Children want the ability to express themselves, and at some point, that expression will come through in their clothing choices. Most of them even decide they don’t want Mom’s help with their wardrobe at a very young age. And self-expression is great! The problem is knowing how to set limitations and when it’s okay to let them just be them. Here are a few of the best tips for allowing your child to find his or her own style while still setting some limits.
Section off the closet
One of the best ways to allow your child to dress him or herself is by creating sections in the closet. For example, everything on the right might be suitable for school, while everything on the left can only be worn when playing at home or outside. You might even have certain bins or drawers that are labeled with terms such as “play”, “church”, “school”, etc. This allows them to mix and match whatever choices they want within your limits.
Make clear rules
While fashion selections can be made largely by the child, psychologists agree that some issues are still best covered by the parent. Prudential issues, for instance, concern safety with clothing and need to be governed when children are young. And moral issues are something to be discussed between the child and parent. In order to make sure your child is sticking to these rules, they need to be clearly laid out ahead of time. Some examples of specific standards might be dress length, types of sleeves, or that tights or undershirts must be worn with certain types of garments. These guidelines will help both when shopping for new clothing and when getting dressed.
Shop together
No matter what your child’s age, it’s a good idea to take him or her shopping often. Every shopping trip doesn’t have to result in purchases, but it’s a good opportunity to check out new styles and have discussions about appropriate attire. These trips don’t have to be to brick-and-mortar stores only. Simply whip up a snack for your child and chill on the couch for a bit of online window shopping. Browsing online for teen clothing will be a fun bonding experience as well as a way to set healthy boundaries in their fashion choices.
Lead by example
One of the best ways to form healthy style guidelines is to model it in what you and your spouse wear. You’re not trying to create a clone, but rather someone who sees what it is like to take care of him or herself and dress appropriately. Sometimes, swaying them toward a certain idea is better done subtly by example than just telling them what they have to do. You’ll never be able to convince your child that fishnet stockings are inappropriate if it’s a part of your everyday attire, so always be conscientious that someone else is watching.
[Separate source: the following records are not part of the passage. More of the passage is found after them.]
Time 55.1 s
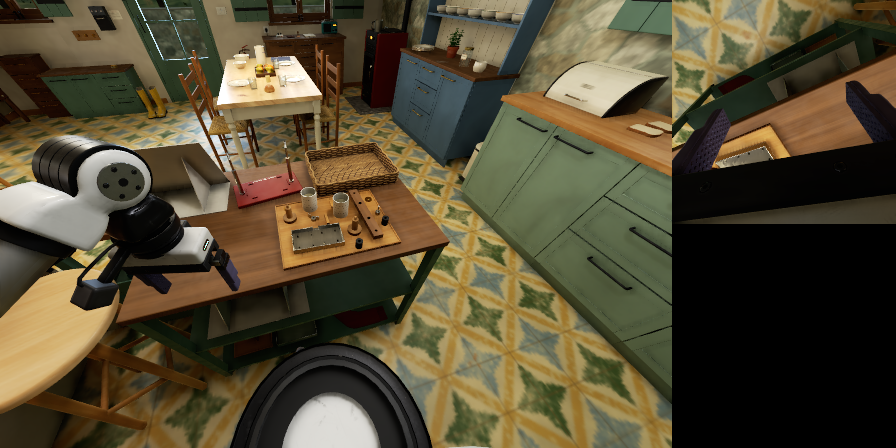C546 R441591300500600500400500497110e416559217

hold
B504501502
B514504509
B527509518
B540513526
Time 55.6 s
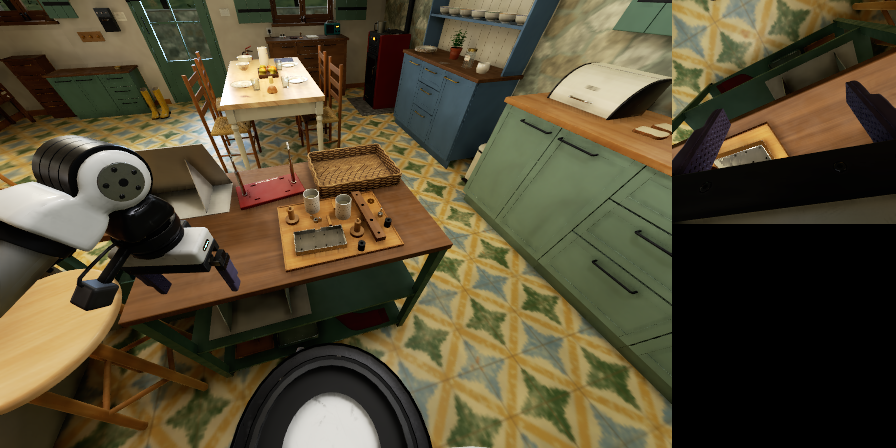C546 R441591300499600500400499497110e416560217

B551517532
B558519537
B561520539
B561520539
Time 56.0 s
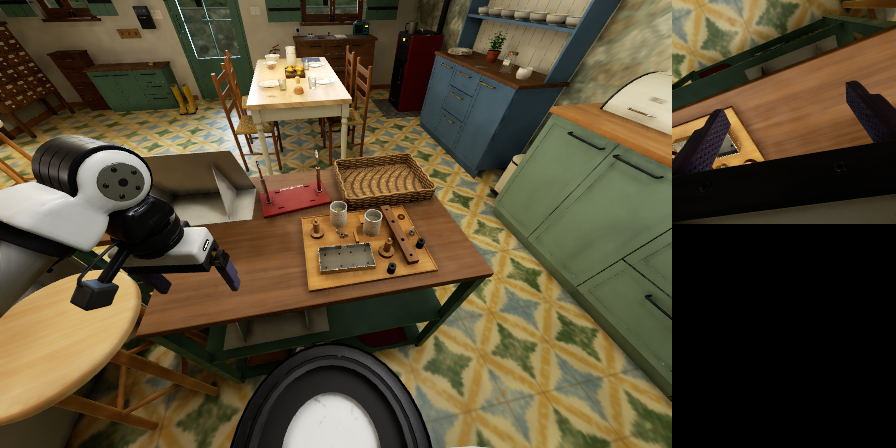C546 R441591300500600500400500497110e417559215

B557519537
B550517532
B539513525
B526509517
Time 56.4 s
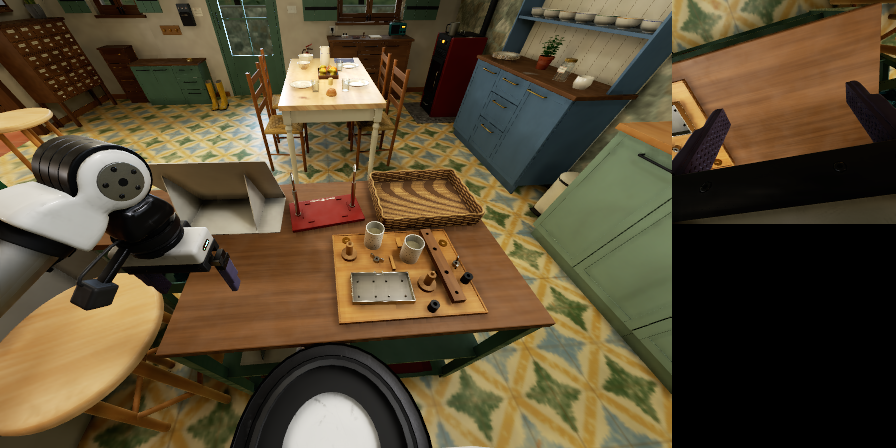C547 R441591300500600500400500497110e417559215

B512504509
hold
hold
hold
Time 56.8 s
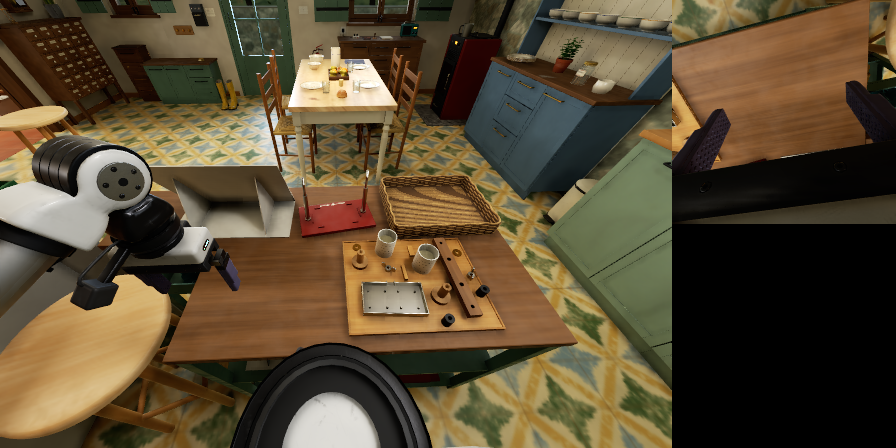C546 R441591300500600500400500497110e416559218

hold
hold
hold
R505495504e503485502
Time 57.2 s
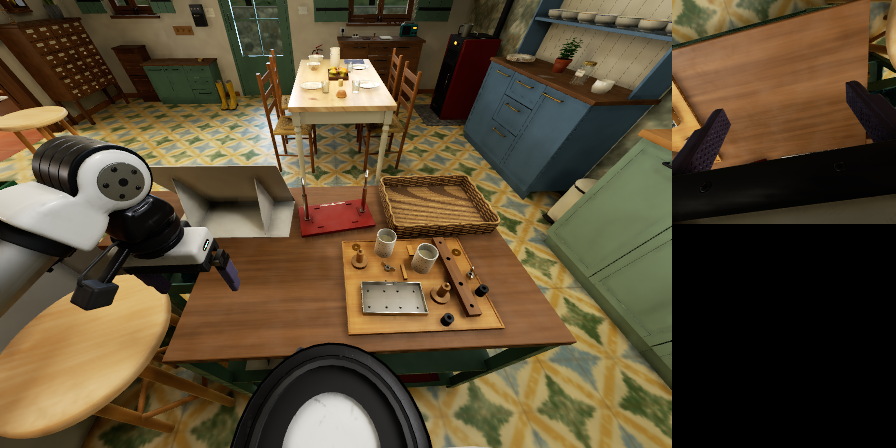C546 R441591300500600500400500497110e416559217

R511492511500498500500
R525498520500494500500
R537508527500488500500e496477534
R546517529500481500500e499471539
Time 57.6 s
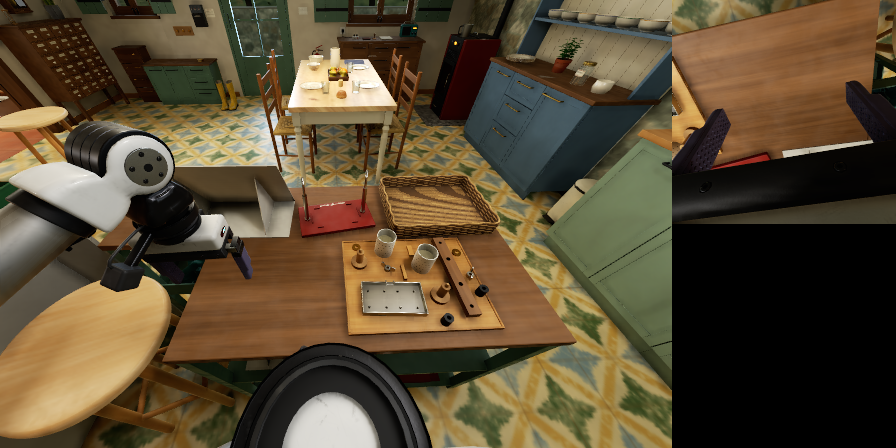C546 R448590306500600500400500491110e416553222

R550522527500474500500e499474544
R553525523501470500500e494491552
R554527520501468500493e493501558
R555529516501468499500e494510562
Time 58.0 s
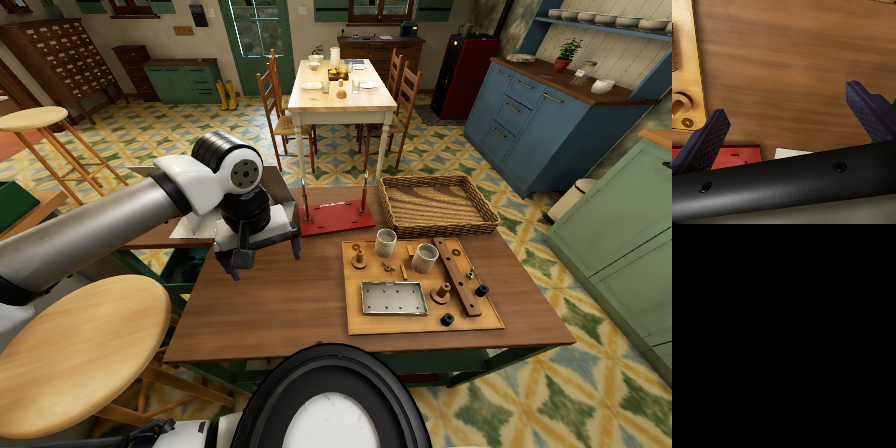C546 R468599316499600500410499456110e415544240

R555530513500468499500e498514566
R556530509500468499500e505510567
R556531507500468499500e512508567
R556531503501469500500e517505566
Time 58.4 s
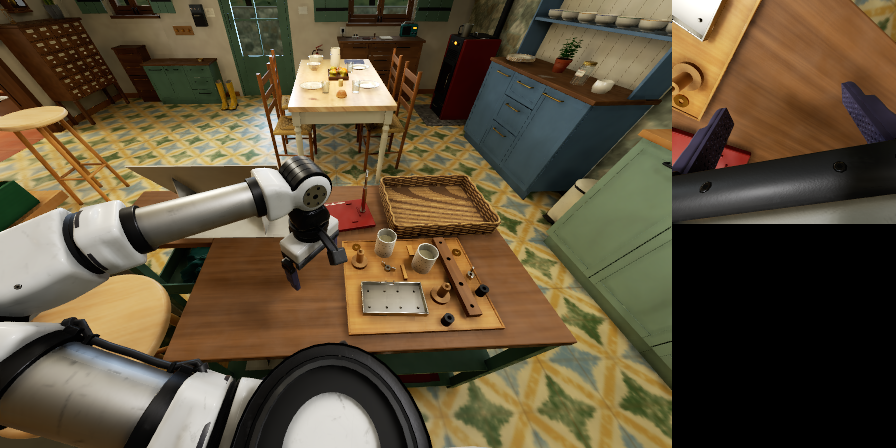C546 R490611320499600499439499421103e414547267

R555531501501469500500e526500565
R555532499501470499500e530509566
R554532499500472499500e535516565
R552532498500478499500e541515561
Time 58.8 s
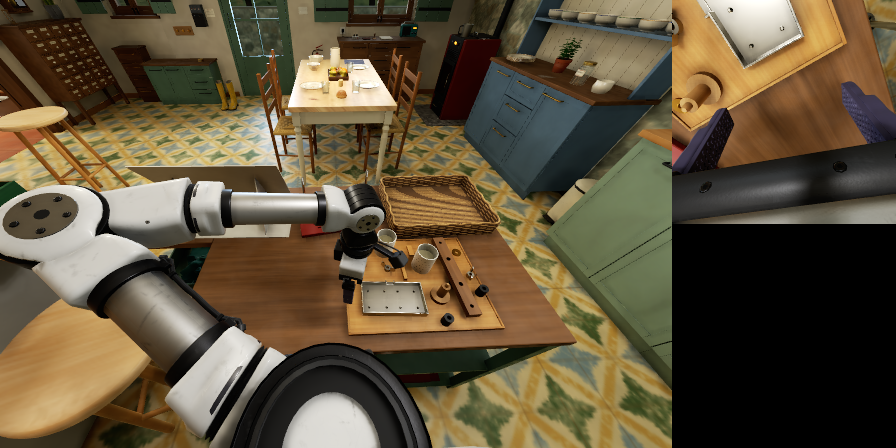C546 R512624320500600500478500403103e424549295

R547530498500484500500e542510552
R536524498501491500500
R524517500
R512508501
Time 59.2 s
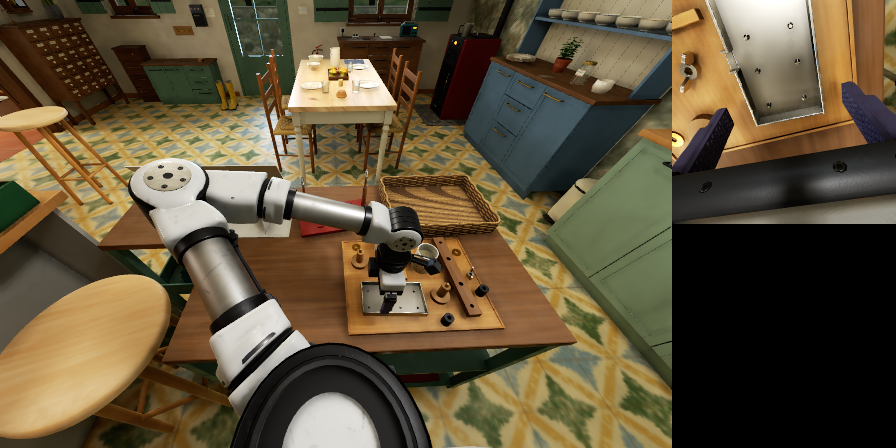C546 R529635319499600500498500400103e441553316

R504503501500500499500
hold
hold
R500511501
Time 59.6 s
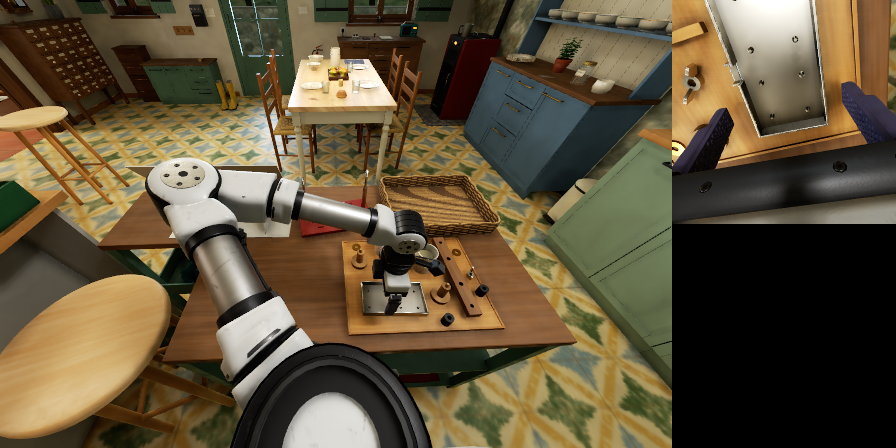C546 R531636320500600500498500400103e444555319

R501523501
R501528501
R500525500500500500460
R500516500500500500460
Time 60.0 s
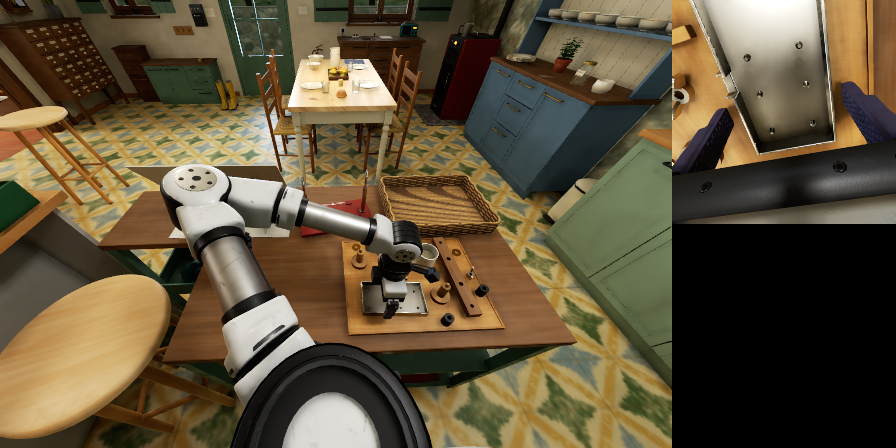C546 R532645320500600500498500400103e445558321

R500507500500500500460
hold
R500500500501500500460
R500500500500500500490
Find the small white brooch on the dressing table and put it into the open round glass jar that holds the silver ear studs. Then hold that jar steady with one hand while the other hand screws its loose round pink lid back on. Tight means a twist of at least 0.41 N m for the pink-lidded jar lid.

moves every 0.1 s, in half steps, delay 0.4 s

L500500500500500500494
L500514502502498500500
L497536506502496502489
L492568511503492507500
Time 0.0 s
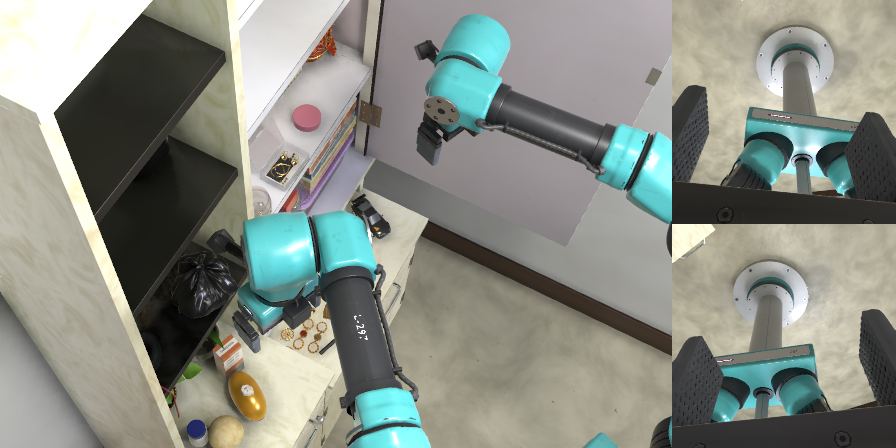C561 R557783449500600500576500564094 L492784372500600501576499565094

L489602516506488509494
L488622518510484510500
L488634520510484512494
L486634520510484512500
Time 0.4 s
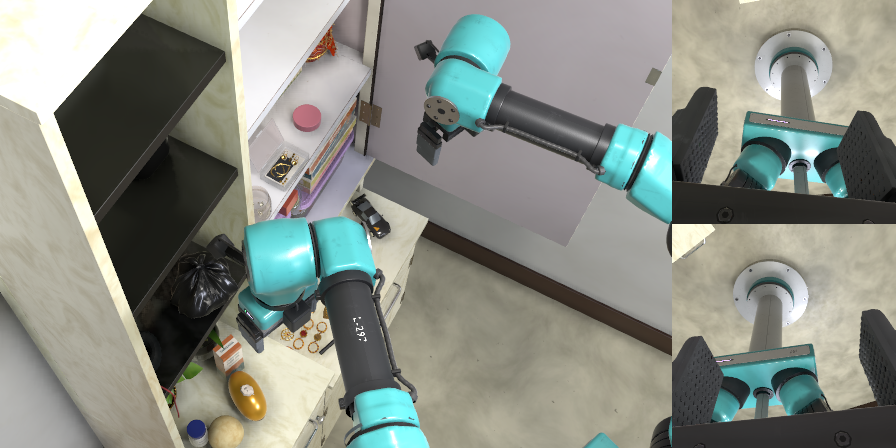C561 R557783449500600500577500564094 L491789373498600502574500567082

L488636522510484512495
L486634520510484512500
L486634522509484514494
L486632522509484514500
Clothing can be a fun and healthy way for children to express themselves, but there’s more psychology involved in wardrobe choices than you might think. Studies show that some psychological changes actually occur depending on what someone wears. For example, wearing a power suit can help you feel more confident when conducting business, but wearing that same suit to a party can make you feel more closed off and less likely to enjoy yourself. There’s a reason they say “dress for the job you want; not the one you have.” So, make sure you give your child a little leeway to express himself, but help them set healthy boundaries when they’re young. You can give them a little more control each year until they’re free to make their own choices, but giving them rules early on will help them set their own limits.